North Korea has barely been out of the news since Kim Jong-un took control of the regime following the death of his father Kim Jong-il in December 2011. From nuclear threats, public executions, forced labour camps and, most recently, a damning united Nations report, the headlines make clear that the isolated state is extremely volatile.



As a place to do business there’s no disputing that North Korea is high risk, but there is a small pocket in the remote northeast that has the ingredients for success and finally appears to be making a breakthrough.

Rason was the first of the DPRK’s special economic zones, established in 1991 after the fall of the Soviet Union. Located in the far northeast, bordering China and Russia, its name comes from an amalgamation of the names of the region’s two largest cities, Rajin and Sonbong. It always had two big things going for it – it’s the region’s northernmost ice-free port and it has plenty of cheap labour. But despite those big plusses, it still languished for almost 20 years – until recently.

A couple of developments in the last year have made Rason look a lot more attractive: the Chinese Government funded a new 50 kilometre road linking Rajin with Hunchun in neighbouring Jilin province and in September, Russia completed a massive overhaul of the railway line from Khasan in Russia to Rajin Port. The new transportation links don’t solve all Rason’s problems, but they do make it North Korea’s most promising special economic zone.

North Korea has three other special economic zones: Hwanggumpyong and Wihwa islands, Mount Kumgang region and Kaesong Industrial Complex. Kaesong, a joint industrial zone with South Korea, is the best known. It was shut down for many months during the period of heightened tension between Pyongyang and Seoul last year. Yet another reminder to potential investors of how volatile the situation is in the DPRK.

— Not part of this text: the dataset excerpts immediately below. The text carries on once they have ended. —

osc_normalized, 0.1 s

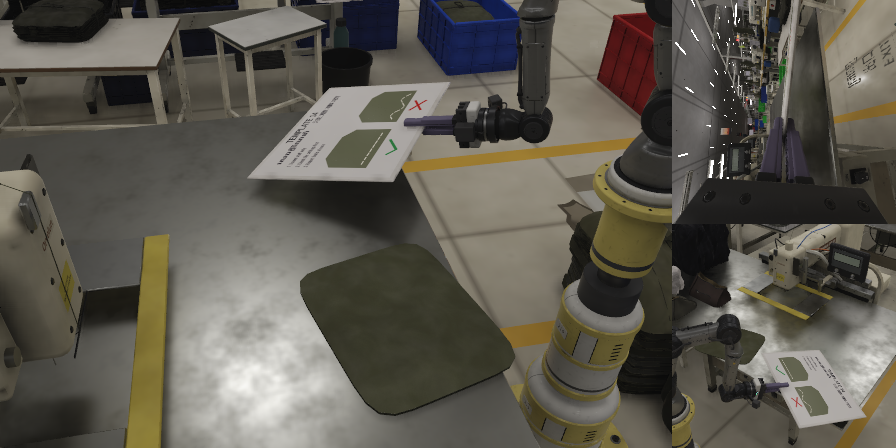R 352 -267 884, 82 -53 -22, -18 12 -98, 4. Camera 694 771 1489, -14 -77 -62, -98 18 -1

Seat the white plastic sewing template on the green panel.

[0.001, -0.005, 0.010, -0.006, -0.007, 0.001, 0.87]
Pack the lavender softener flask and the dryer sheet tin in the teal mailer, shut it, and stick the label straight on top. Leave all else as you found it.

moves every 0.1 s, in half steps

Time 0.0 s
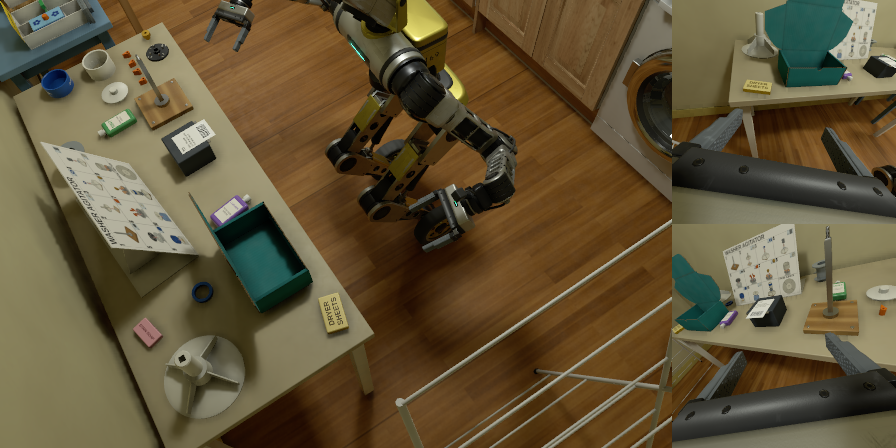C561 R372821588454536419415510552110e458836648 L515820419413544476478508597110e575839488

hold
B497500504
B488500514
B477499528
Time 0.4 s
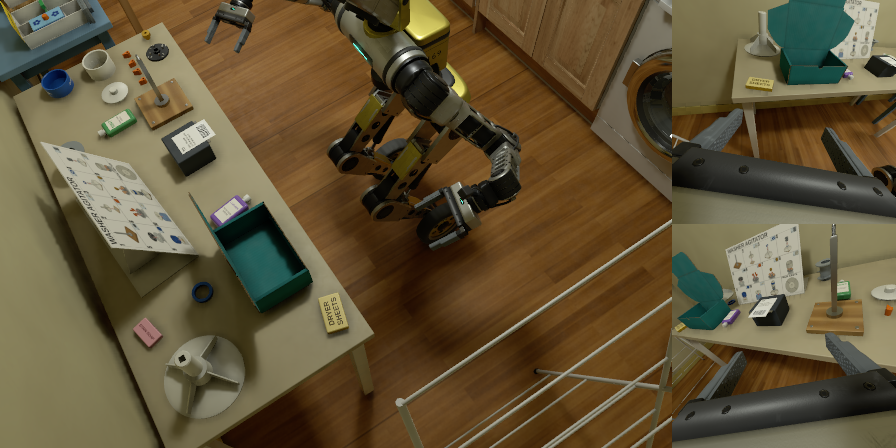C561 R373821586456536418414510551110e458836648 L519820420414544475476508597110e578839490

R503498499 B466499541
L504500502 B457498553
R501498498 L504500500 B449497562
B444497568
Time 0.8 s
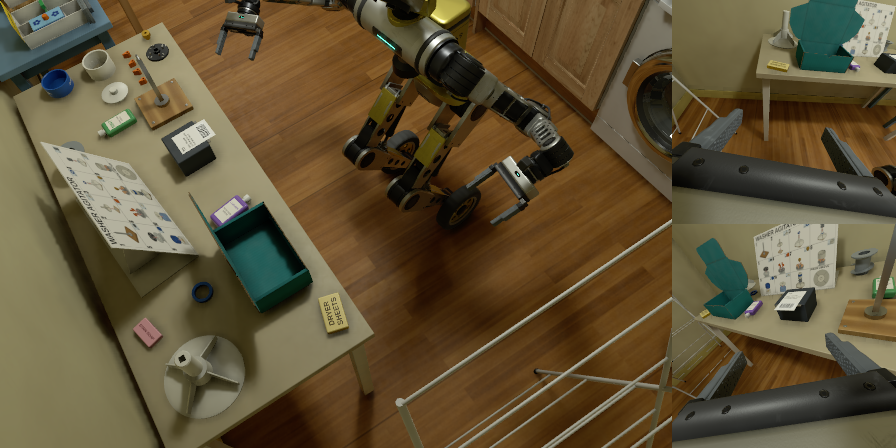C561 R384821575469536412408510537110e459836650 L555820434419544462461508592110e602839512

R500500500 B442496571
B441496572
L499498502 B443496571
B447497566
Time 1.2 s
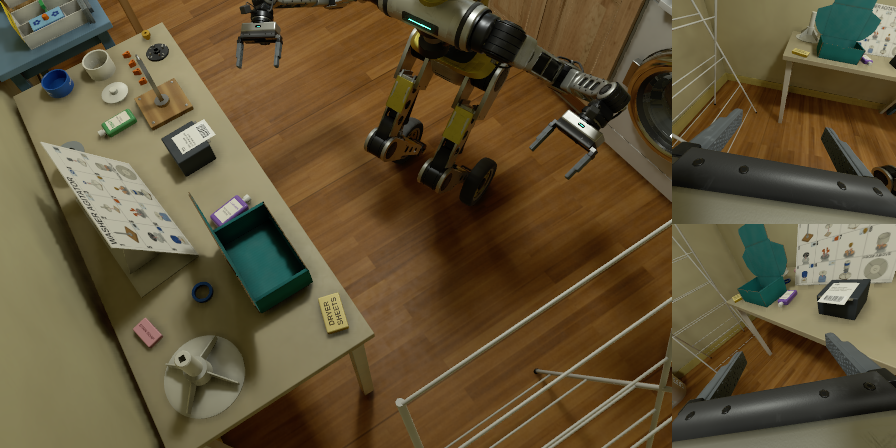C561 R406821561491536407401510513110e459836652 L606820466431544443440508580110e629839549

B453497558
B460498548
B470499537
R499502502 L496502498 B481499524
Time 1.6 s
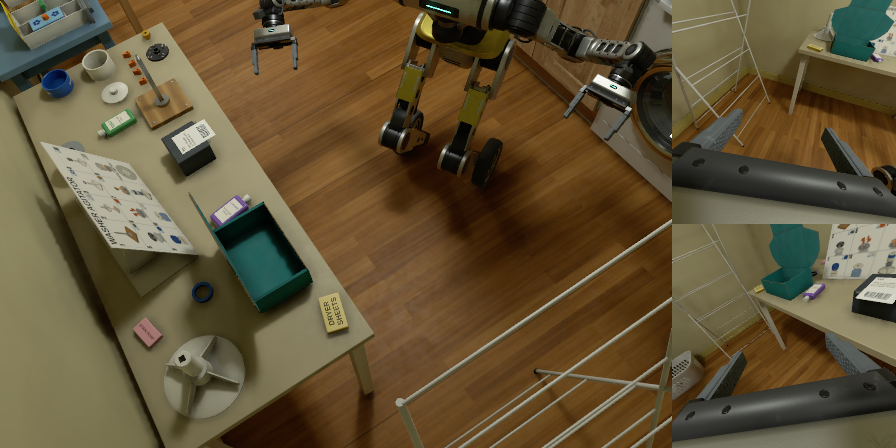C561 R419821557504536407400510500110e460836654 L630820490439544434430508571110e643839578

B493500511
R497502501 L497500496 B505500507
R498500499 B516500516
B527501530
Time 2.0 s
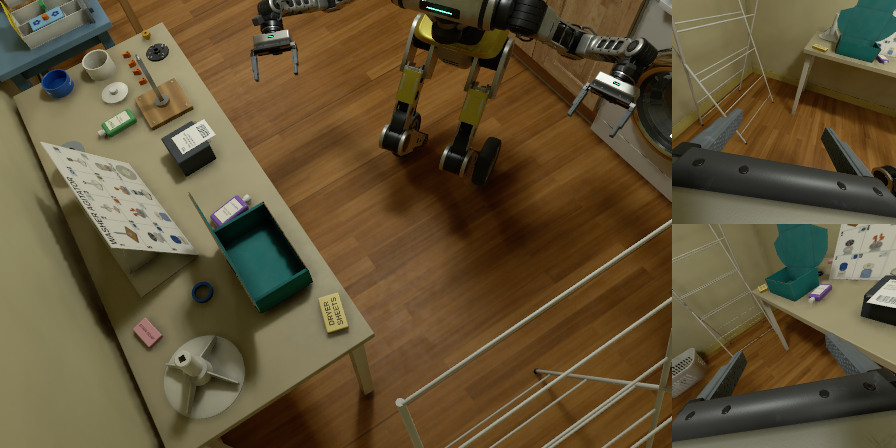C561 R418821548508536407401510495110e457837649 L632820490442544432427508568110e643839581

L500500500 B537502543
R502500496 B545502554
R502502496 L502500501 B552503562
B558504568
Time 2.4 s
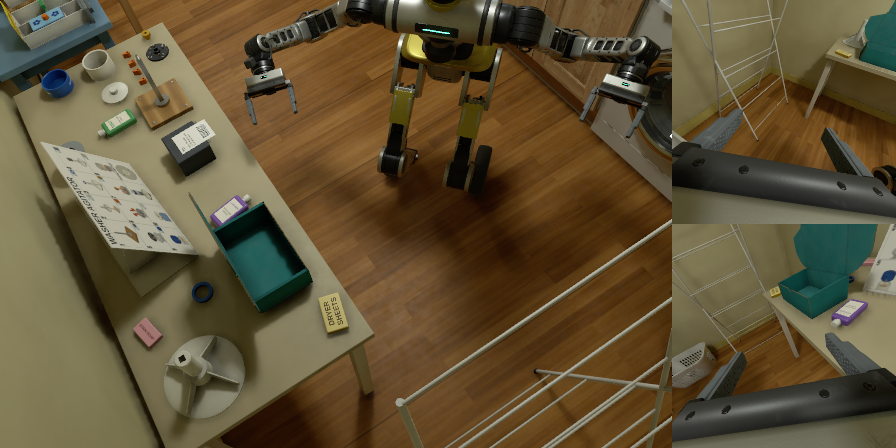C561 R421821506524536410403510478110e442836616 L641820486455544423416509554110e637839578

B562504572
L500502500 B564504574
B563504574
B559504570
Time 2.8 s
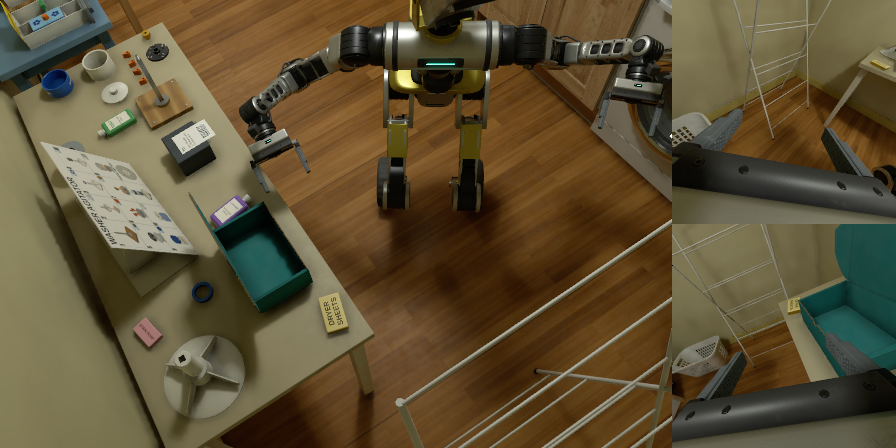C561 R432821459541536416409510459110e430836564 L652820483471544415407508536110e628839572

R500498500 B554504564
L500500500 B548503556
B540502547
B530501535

138 Acumen 1In October last year, North Korea announced plans to set up 14 new special economic zones, one in every province, in an apparent push to attract more foreign investment. And it created a new body tasked with looking after the Special Economic Zone, the Korean Economic Development Association. North Korea watchers greeted the news with cautious optimism, they are well used to seeing the Hermit Kingdom do a sudden U-turn or something to compromise an otherwise solid plan.

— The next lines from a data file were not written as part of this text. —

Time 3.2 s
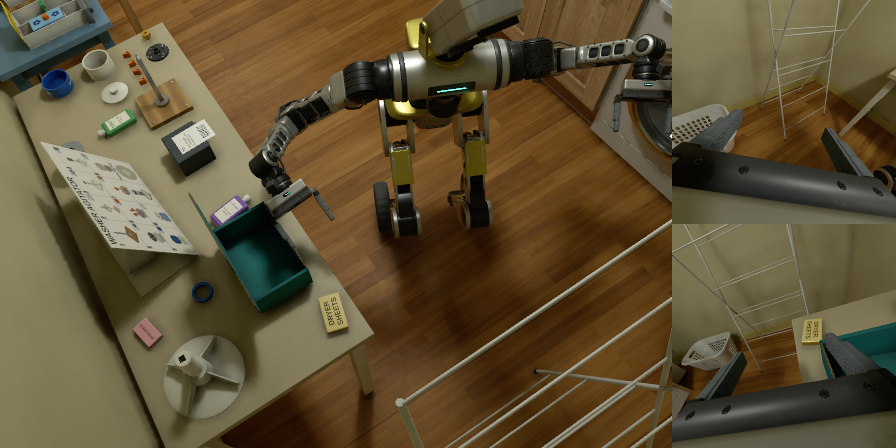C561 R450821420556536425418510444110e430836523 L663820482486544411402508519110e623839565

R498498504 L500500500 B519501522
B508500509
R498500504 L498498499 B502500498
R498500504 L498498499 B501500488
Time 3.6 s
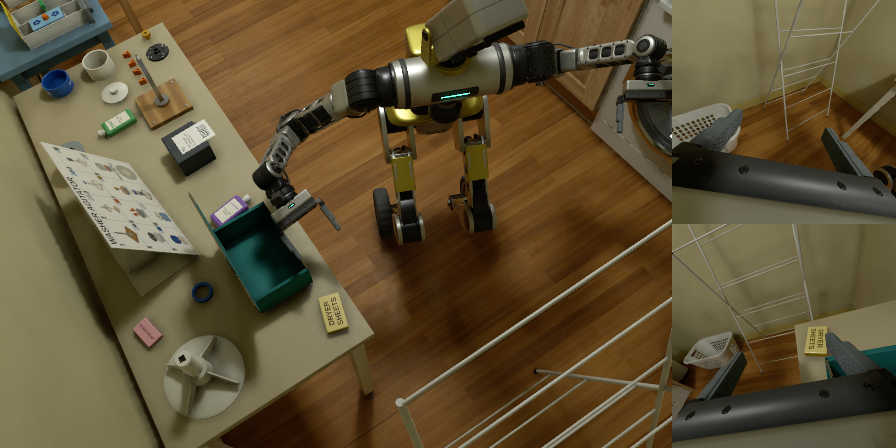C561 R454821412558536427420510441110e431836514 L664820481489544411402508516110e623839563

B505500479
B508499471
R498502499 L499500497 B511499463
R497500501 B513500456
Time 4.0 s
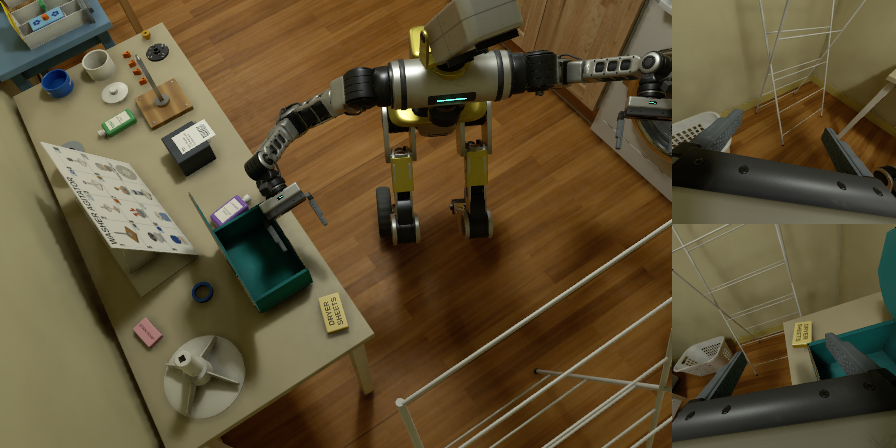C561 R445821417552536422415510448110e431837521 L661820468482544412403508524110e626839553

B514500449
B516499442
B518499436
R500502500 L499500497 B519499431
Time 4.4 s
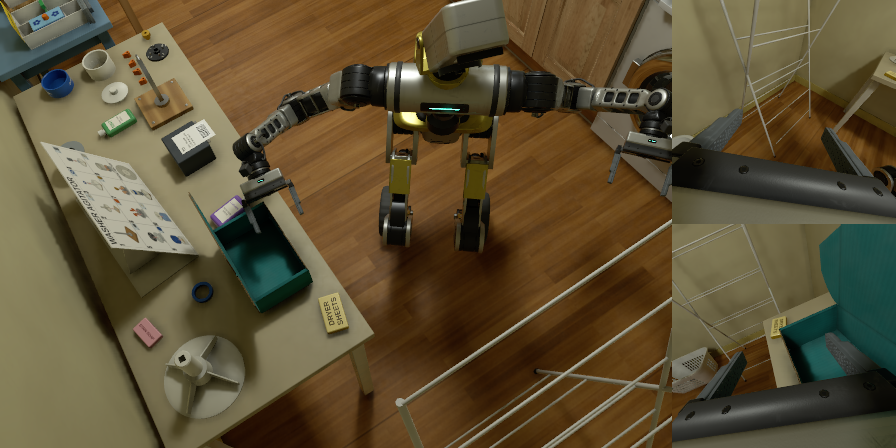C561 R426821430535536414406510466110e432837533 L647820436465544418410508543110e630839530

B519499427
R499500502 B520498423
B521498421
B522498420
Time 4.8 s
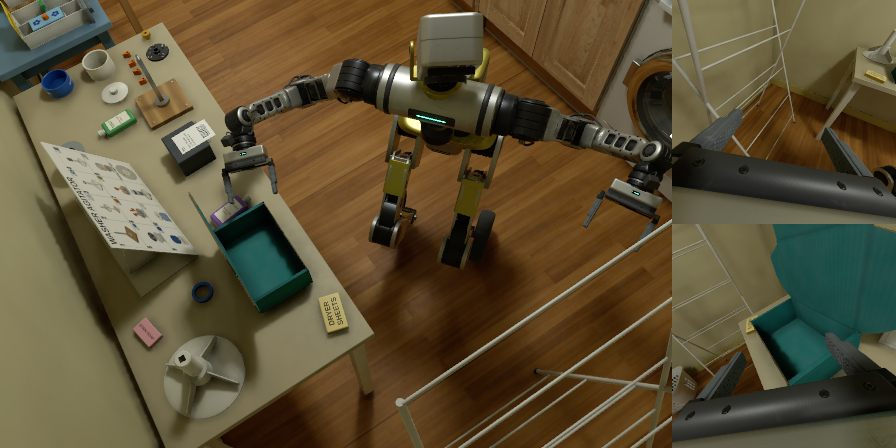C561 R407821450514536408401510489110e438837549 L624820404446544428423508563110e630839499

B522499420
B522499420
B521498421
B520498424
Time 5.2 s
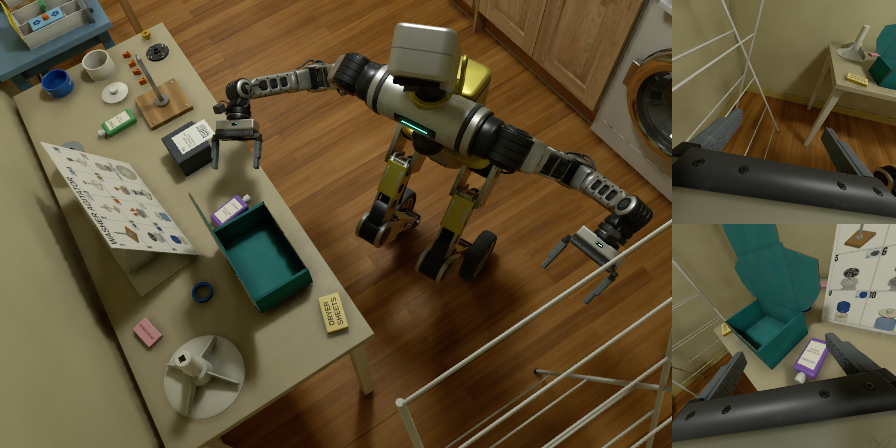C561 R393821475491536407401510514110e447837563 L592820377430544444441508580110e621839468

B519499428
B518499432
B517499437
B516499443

That happened in December 2013, when the execution of Jang Song Thaek – Kim Jong-un’s uncle and the country’s No 2 leader – was announced. Jang had close ties to China and was seen as a moderate who helped push forward the plans for more special economic zones and, among his many roles, was chairman of the committee for the joint development and management of Rason. In the days before his execution, he was slammed with a litany of charges including being overly influenced by capitalist ideas, abusing his authority and leasing out land in the Rason economic zone to foreign countries.

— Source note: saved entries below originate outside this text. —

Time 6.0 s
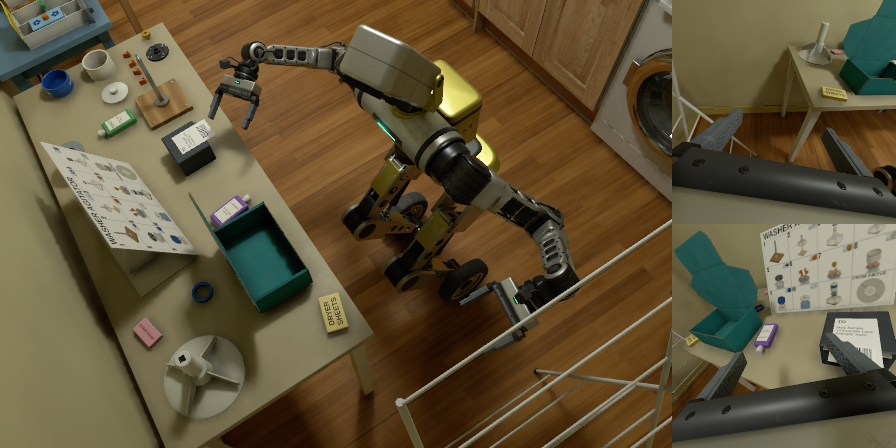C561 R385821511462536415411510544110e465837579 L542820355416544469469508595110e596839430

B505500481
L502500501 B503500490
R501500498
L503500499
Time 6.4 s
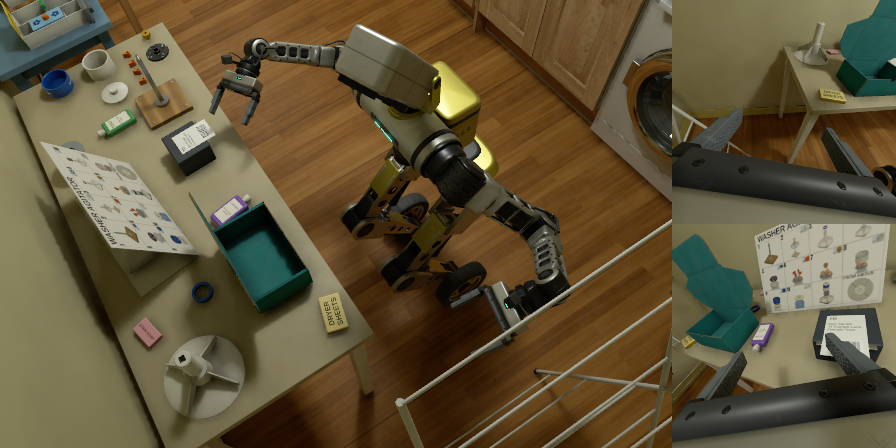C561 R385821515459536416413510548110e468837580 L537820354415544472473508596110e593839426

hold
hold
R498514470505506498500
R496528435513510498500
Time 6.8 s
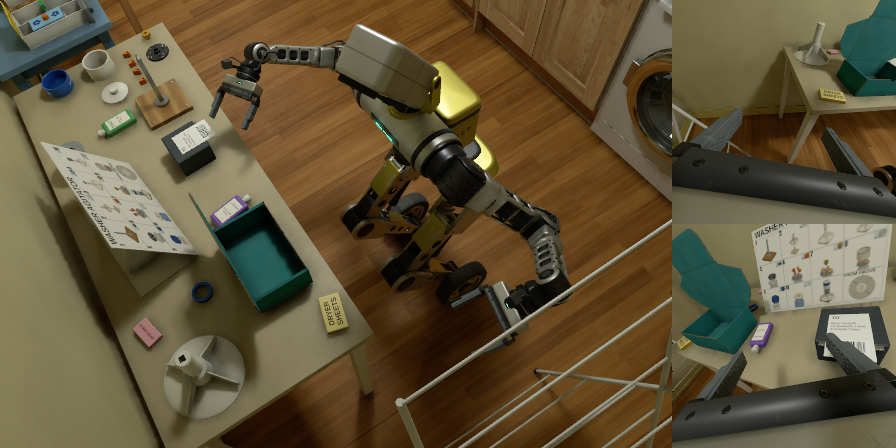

The fallout from those charges and impact on the special economic zone has yet to be felt. Rason is a pocket of relative prosperity in the remote northeast. American companies are not allowed to invest or do business in Rason – or anywhere in North Korea. About 150 foreign companies from 20 countries have invested in Rason, but there is no mistaking where most of the money comes from. The city looks like a giant Chinatown – every third car has a Chinese number plate, restaurants serve Chinese food and Chinese is taught in schools.

“Things are finally happening in Rason, it’s making gradual progress. There have been a number of fairly sizeable construction projects this year – a bunch of apartments going up, a new bank was just finished, they are building this mixed use commercial/retail/residential facility,” says Andray Abrahamian, executive director of Chosun Exchange, a Singaporean non-profit that focuses on economic policy, business and legal training for young North Koreans in the DPRK.

The Rajin Garment Factory is typical of the many factories in Rason. It’s a joint venture with a Chinese firm and the more than 100 workers on the factory floor are almost exclusively women, paid 600 – 700 won a month. On a recent visit I saw them making black puffer jackets for the Chinese market. The workers all wore blue uniforms and matching head scarves and were bent over sewing machines while the all-girl pop band Moranbong blasted over the speakers. They worked quickly and without pause, assembling the jackets, sewing on buttons and zips. The final step in the process was sewing on the label: “Made in China”.

“By all accounts that happens widely,” says Abrahamian. “If you’re a Chinese company outsourcing your labour, there’s no way you want a ‘Made in DPRK’ tag on your clothing, so they send them the tags and they sew them in.”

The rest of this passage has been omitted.